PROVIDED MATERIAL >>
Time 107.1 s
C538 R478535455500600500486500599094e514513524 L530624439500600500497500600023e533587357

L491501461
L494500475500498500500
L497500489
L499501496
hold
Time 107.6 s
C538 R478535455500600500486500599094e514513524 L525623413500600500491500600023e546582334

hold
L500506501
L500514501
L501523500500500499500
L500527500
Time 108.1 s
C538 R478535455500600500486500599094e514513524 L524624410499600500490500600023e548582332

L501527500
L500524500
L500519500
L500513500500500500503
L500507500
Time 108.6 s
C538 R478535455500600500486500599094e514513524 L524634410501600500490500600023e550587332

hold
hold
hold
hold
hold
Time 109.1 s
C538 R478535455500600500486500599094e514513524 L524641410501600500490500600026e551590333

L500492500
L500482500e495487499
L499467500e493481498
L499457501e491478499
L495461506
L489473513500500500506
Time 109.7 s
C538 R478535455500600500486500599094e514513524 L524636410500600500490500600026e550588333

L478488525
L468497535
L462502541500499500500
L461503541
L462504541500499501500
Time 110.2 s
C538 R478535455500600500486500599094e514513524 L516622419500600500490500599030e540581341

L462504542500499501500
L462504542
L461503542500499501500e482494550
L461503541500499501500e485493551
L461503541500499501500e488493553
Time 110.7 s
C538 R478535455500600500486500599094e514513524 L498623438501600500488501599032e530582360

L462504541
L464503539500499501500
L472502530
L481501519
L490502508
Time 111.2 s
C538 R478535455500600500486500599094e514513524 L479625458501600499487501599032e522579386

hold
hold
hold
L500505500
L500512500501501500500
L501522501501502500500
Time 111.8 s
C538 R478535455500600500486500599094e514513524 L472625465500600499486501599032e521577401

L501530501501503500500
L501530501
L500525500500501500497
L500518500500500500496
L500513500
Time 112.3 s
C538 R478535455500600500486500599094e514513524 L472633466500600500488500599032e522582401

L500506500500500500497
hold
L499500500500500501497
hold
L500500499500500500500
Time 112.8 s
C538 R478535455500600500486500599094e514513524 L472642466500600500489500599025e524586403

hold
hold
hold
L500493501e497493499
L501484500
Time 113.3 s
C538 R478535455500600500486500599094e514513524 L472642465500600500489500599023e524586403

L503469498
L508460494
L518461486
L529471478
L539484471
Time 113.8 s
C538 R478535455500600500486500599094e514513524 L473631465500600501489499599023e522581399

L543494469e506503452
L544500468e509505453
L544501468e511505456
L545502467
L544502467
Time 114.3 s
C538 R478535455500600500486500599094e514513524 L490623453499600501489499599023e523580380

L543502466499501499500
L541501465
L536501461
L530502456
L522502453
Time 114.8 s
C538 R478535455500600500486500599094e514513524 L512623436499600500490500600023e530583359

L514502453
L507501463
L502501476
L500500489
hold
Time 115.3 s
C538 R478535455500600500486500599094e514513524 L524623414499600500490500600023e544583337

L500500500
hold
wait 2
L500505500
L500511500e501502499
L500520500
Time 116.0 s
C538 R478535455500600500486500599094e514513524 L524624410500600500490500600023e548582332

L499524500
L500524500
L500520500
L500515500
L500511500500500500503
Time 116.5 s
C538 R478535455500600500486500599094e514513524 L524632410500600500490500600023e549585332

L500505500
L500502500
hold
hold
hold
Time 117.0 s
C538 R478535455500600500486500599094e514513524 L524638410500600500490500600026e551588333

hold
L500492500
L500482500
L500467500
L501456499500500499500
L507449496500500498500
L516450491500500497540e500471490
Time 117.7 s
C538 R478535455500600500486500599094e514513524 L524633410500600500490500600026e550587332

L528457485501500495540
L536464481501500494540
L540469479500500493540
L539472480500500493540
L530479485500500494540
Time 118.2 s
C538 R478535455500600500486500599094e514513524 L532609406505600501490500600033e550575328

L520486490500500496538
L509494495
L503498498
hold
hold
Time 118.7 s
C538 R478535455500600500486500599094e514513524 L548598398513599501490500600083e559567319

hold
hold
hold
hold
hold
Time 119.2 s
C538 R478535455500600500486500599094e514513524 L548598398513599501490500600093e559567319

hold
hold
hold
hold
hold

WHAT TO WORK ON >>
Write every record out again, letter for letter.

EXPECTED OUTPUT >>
Time 107.1 s
C538 R478535455500600500486500599094e514513524 L530624439500600500497500600023e533587357

L491501461
L494500475500498500500
L497500489
L499501496
hold
Time 107.6 s
C538 R478535455500600500486500599094e514513524 L525623413500600500491500600023e546582334

hold
L500506501
L500514501
L501523500500500499500
L500527500
Time 108.1 s
C538 R478535455500600500486500599094e514513524 L524624410499600500490500600023e548582332

L501527500
L500524500
L500519500
L500513500500500500503
L500507500
Time 108.6 s
C538 R478535455500600500486500599094e514513524 L524634410501600500490500600023e550587332

hold
hold
hold
hold
hold
Time 109.1 s
C538 R478535455500600500486500599094e514513524 L524641410501600500490500600026e551590333

L500492500
L500482500e495487499
L499467500e493481498
L499457501e491478499
L495461506
L489473513500500500506
Time 109.7 s
C538 R478535455500600500486500599094e514513524 L524636410500600500490500600026e550588333

L478488525
L468497535
L462502541500499500500
L461503541
L462504541500499501500
Time 110.2 s
C538 R478535455500600500486500599094e514513524 L516622419500600500490500599030e540581341

L462504542500499501500
L462504542
L461503542500499501500e482494550
L461503541500499501500e485493551
L461503541500499501500e488493553
Time 110.7 s
C538 R478535455500600500486500599094e514513524 L498623438501600500488501599032e530582360

L462504541
L464503539500499501500
L472502530
L481501519
L490502508
Time 111.2 s
C538 R478535455500600500486500599094e514513524 L479625458501600499487501599032e522579386

hold
hold
hold
L500505500
L500512500501501500500
L501522501501502500500
Time 111.8 s
C538 R478535455500600500486500599094e514513524 L472625465500600499486501599032e521577401

L501530501501503500500
L501530501
L500525500500501500497
L500518500500500500496
L500513500
Time 112.3 s
C538 R478535455500600500486500599094e514513524 L472633466500600500488500599032e522582401

L500506500500500500497
hold
L499500500500500501497
hold
L500500499500500500500
Time 112.8 s
C538 R478535455500600500486500599094e514513524 L472642466500600500489500599025e524586403

hold
hold
hold
L500493501e497493499
L501484500
Time 113.3 s
C538 R478535455500600500486500599094e514513524 L472642465500600500489500599023e524586403

L503469498
L508460494
L518461486
L529471478
L539484471
Time 113.8 s
C538 R478535455500600500486500599094e514513524 L473631465500600501489499599023e522581399

L543494469e506503452
L544500468e509505453
L544501468e511505456
L545502467
L544502467
Time 114.3 s
C538 R478535455500600500486500599094e514513524 L490623453499600501489499599023e523580380

L543502466499501499500
L541501465
L536501461
L530502456
L522502453
Time 114.8 s
C538 R478535455500600500486500599094e514513524 L512623436499600500490500600023e530583359

L514502453
L507501463
L502501476
L500500489
hold
Time 115.3 s
C538 R478535455500600500486500599094e514513524 L524623414499600500490500600023e544583337

L500500500
hold
wait 2
L500505500
L500511500e501502499
L500520500
Time 116.0 s
C538 R478535455500600500486500599094e514513524 L524624410500600500490500600023e548582332

L499524500
L500524500
L500520500
L500515500
L500511500500500500503
Time 116.5 s
C538 R478535455500600500486500599094e514513524 L524632410500600500490500600023e549585332

L500505500
L500502500
hold
hold
hold
Time 117.0 s
C538 R478535455500600500486500599094e514513524 L524638410500600500490500600026e551588333

hold
L500492500
L500482500
L500467500
L501456499500500499500
L507449496500500498500
L516450491500500497540e500471490
Time 117.7 s
C538 R478535455500600500486500599094e514513524 L524633410500600500490500600026e550587332

L528457485501500495540
L536464481501500494540
L540469479500500493540
L539472480500500493540
L530479485500500494540
Time 118.2 s
C538 R478535455500600500486500599094e514513524 L532609406505600501490500600033e550575328

L520486490500500496538
L509494495
L503498498
hold
hold
Time 118.7 s
C538 R478535455500600500486500599094e514513524 L548598398513599501490500600083e559567319

hold
hold
hold
hold
hold
Time 119.2 s
C538 R478535455500600500486500599094e514513524 L548598398513599501490500600093e559567319

hold
hold
hold
hold
hold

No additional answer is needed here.